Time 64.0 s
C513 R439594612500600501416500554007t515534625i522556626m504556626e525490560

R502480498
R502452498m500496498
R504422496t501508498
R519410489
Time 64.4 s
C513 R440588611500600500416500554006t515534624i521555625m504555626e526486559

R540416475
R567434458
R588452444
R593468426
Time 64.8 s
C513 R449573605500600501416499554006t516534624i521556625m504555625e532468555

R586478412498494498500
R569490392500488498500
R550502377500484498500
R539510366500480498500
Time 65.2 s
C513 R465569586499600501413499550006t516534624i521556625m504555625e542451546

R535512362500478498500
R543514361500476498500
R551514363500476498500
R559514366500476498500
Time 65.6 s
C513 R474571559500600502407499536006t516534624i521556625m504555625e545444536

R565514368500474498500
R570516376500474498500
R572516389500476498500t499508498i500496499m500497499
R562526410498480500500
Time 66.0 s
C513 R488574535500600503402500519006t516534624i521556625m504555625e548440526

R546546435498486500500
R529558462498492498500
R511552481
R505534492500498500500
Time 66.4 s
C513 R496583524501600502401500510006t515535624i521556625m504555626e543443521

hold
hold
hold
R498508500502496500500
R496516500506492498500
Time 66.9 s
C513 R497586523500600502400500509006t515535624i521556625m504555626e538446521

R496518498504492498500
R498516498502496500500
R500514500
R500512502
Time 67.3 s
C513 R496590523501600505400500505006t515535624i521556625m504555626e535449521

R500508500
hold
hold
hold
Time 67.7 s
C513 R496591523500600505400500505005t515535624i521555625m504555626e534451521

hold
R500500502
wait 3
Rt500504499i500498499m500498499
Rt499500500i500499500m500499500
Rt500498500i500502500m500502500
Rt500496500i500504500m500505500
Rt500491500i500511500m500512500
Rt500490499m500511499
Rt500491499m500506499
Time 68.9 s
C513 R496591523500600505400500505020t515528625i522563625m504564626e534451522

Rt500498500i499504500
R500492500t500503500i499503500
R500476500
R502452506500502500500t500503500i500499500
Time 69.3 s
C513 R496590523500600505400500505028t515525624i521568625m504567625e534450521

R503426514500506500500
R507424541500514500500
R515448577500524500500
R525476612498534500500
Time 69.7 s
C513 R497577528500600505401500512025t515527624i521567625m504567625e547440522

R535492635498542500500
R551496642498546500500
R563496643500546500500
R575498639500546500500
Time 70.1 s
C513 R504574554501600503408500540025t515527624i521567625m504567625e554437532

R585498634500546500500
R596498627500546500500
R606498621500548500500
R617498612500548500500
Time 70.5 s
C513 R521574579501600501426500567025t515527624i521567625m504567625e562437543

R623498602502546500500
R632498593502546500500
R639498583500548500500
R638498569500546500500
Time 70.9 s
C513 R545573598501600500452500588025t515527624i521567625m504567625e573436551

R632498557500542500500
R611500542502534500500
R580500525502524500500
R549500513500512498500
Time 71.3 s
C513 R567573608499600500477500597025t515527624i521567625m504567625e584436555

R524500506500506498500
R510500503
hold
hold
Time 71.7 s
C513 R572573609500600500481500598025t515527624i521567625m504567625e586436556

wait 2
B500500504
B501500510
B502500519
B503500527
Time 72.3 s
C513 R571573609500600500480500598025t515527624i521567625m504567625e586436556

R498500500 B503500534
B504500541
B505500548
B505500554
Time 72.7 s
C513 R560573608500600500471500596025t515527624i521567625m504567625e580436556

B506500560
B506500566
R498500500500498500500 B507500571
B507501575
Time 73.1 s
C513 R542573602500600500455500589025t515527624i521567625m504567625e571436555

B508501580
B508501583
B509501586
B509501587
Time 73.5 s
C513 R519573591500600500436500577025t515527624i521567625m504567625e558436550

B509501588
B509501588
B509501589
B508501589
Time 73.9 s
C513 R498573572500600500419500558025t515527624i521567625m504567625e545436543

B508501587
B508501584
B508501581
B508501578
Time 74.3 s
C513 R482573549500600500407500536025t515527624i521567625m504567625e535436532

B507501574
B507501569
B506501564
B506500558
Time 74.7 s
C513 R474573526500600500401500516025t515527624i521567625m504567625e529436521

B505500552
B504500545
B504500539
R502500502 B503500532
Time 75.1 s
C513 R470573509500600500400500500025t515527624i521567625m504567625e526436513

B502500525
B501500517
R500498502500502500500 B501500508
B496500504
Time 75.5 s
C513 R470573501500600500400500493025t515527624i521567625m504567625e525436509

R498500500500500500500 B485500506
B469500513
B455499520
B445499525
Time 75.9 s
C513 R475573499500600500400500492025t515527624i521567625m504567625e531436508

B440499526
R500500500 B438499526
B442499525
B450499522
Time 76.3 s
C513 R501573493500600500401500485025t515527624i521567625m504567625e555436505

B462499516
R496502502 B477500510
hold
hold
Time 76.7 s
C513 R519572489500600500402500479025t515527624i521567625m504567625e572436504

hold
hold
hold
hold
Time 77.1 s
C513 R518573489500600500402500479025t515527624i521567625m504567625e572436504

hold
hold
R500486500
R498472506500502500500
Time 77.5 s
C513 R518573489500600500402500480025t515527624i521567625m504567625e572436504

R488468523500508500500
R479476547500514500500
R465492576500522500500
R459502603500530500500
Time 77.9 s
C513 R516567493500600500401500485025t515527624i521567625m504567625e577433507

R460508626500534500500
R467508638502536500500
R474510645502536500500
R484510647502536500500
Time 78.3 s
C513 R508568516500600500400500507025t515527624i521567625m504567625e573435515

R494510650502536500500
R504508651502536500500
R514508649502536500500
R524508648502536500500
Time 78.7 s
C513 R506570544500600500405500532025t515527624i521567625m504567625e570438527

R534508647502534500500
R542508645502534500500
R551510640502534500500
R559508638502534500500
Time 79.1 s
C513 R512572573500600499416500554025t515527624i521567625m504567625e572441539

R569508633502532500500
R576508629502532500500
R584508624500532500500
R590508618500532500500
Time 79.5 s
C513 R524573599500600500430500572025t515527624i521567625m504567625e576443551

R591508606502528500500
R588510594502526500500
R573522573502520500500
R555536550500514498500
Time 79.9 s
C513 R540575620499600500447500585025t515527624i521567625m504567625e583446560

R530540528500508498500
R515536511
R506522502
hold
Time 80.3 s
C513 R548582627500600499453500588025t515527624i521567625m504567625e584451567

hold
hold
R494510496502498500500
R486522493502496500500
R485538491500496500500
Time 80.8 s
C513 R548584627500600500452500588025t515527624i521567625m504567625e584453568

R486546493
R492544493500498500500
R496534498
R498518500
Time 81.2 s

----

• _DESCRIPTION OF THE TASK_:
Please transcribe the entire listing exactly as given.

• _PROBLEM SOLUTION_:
Time 64.0 s
C513 R439594612500600501416500554007t515534625i522556626m504556626e525490560

R502480498
R502452498m500496498
R504422496t501508498
R519410489
Time 64.4 s
C513 R440588611500600500416500554006t515534624i521555625m504555626e526486559

R540416475
R567434458
R588452444
R593468426
Time 64.8 s
C513 R449573605500600501416499554006t516534624i521556625m504555625e532468555

R586478412498494498500
R569490392500488498500
R550502377500484498500
R539510366500480498500
Time 65.2 s
C513 R465569586499600501413499550006t516534624i521556625m504555625e542451546

R535512362500478498500
R543514361500476498500
R551514363500476498500
R559514366500476498500
Time 65.6 s
C513 R474571559500600502407499536006t516534624i521556625m504555625e545444536

R565514368500474498500
R570516376500474498500
R572516389500476498500t499508498i500496499m500497499
R562526410498480500500
Time 66.0 s
C513 R488574535500600503402500519006t516534624i521556625m504555625e548440526

R546546435498486500500
R529558462498492498500
R511552481
R505534492500498500500
Time 66.4 s
C513 R496583524501600502401500510006t515535624i521556625m504555626e543443521

hold
hold
hold
R498508500502496500500
R496516500506492498500
Time 66.9 s
C513 R497586523500600502400500509006t515535624i521556625m504555626e538446521

R496518498504492498500
R498516498502496500500
R500514500
R500512502
Time 67.3 s
C513 R496590523501600505400500505006t515535624i521556625m504555626e535449521

R500508500
hold
hold
hold
Time 67.7 s
C513 R496591523500600505400500505005t515535624i521555625m504555626e534451521

hold
R500500502
wait 3
Rt500504499i500498499m500498499
Rt499500500i500499500m500499500
Rt500498500i500502500m500502500
Rt500496500i500504500m500505500
Rt500491500i500511500m500512500
Rt500490499m500511499
Rt500491499m500506499
Time 68.9 s
C513 R496591523500600505400500505020t515528625i522563625m504564626e534451522

Rt500498500i499504500
R500492500t500503500i499503500
R500476500
R502452506500502500500t500503500i500499500
Time 69.3 s
C513 R496590523500600505400500505028t515525624i521568625m504567625e534450521

R503426514500506500500
R507424541500514500500
R515448577500524500500
R525476612498534500500
Time 69.7 s
C513 R497577528500600505401500512025t515527624i521567625m504567625e547440522

R535492635498542500500
R551496642498546500500
R563496643500546500500
R575498639500546500500
Time 70.1 s
C513 R504574554501600503408500540025t515527624i521567625m504567625e554437532

R585498634500546500500
R596498627500546500500
R606498621500548500500
R617498612500548500500
Time 70.5 s
C513 R521574579501600501426500567025t515527624i521567625m504567625e562437543

R623498602502546500500
R632498593502546500500
R639498583500548500500
R638498569500546500500
Time 70.9 s
C513 R545573598501600500452500588025t515527624i521567625m504567625e573436551

R632498557500542500500
R611500542502534500500
R580500525502524500500
R549500513500512498500
Time 71.3 s
C513 R567573608499600500477500597025t515527624i521567625m504567625e584436555

R524500506500506498500
R510500503
hold
hold
Time 71.7 s
C513 R572573609500600500481500598025t515527624i521567625m504567625e586436556

wait 2
B500500504
B501500510
B502500519
B503500527
Time 72.3 s
C513 R571573609500600500480500598025t515527624i521567625m504567625e586436556

R498500500 B503500534
B504500541
B505500548
B505500554
Time 72.7 s
C513 R560573608500600500471500596025t515527624i521567625m504567625e580436556

B506500560
B506500566
R498500500500498500500 B507500571
B507501575
Time 73.1 s
C513 R542573602500600500455500589025t515527624i521567625m504567625e571436555

B508501580
B508501583
B509501586
B509501587
Time 73.5 s
C513 R519573591500600500436500577025t515527624i521567625m504567625e558436550

B509501588
B509501588
B509501589
B508501589
Time 73.9 s
C513 R498573572500600500419500558025t515527624i521567625m504567625e545436543

B508501587
B508501584
B508501581
B508501578
Time 74.3 s
C513 R482573549500600500407500536025t515527624i521567625m504567625e535436532

B507501574
B507501569
B506501564
B506500558
Time 74.7 s
C513 R474573526500600500401500516025t515527624i521567625m504567625e529436521

B505500552
B504500545
B504500539
R502500502 B503500532
Time 75.1 s
C513 R470573509500600500400500500025t515527624i521567625m504567625e526436513

B502500525
B501500517
R500498502500502500500 B501500508
B496500504
Time 75.5 s
C513 R470573501500600500400500493025t515527624i521567625m504567625e525436509

R498500500500500500500 B485500506
B469500513
B455499520
B445499525
Time 75.9 s
C513 R475573499500600500400500492025t515527624i521567625m504567625e531436508

B440499526
R500500500 B438499526
B442499525
B450499522
Time 76.3 s
C513 R501573493500600500401500485025t515527624i521567625m504567625e555436505

B462499516
R496502502 B477500510
hold
hold
Time 76.7 s
C513 R519572489500600500402500479025t515527624i521567625m504567625e572436504

hold
hold
hold
hold
Time 77.1 s
C513 R518573489500600500402500479025t515527624i521567625m504567625e572436504

hold
hold
R500486500
R498472506500502500500
Time 77.5 s
C513 R518573489500600500402500480025t515527624i521567625m504567625e572436504

R488468523500508500500
R479476547500514500500
R465492576500522500500
R459502603500530500500
Time 77.9 s
C513 R516567493500600500401500485025t515527624i521567625m504567625e577433507

R460508626500534500500
R467508638502536500500
R474510645502536500500
R484510647502536500500
Time 78.3 s
C513 R508568516500600500400500507025t515527624i521567625m504567625e573435515

R494510650502536500500
R504508651502536500500
R514508649502536500500
R524508648502536500500
Time 78.7 s
C513 R506570544500600500405500532025t515527624i521567625m504567625e570438527

R534508647502534500500
R542508645502534500500
R551510640502534500500
R559508638502534500500
Time 79.1 s
C513 R512572573500600499416500554025t515527624i521567625m504567625e572441539

R569508633502532500500
R576508629502532500500
R584508624500532500500
R590508618500532500500
Time 79.5 s
C513 R524573599500600500430500572025t515527624i521567625m504567625e576443551

R591508606502528500500
R588510594502526500500
R573522573502520500500
R555536550500514498500
Time 79.9 s
C513 R540575620499600500447500585025t515527624i521567625m504567625e583446560

R530540528500508498500
R515536511
R506522502
hold
Time 80.3 s
C513 R548582627500600499453500588025t515527624i521567625m504567625e584451567

hold
hold
R494510496502498500500
R486522493502496500500
R485538491500496500500
Time 80.8 s
C513 R548584627500600500452500588025t515527624i521567625m504567625e584453568

R486546493
R492544493500498500500
R496534498
R498518500
Time 81.2 s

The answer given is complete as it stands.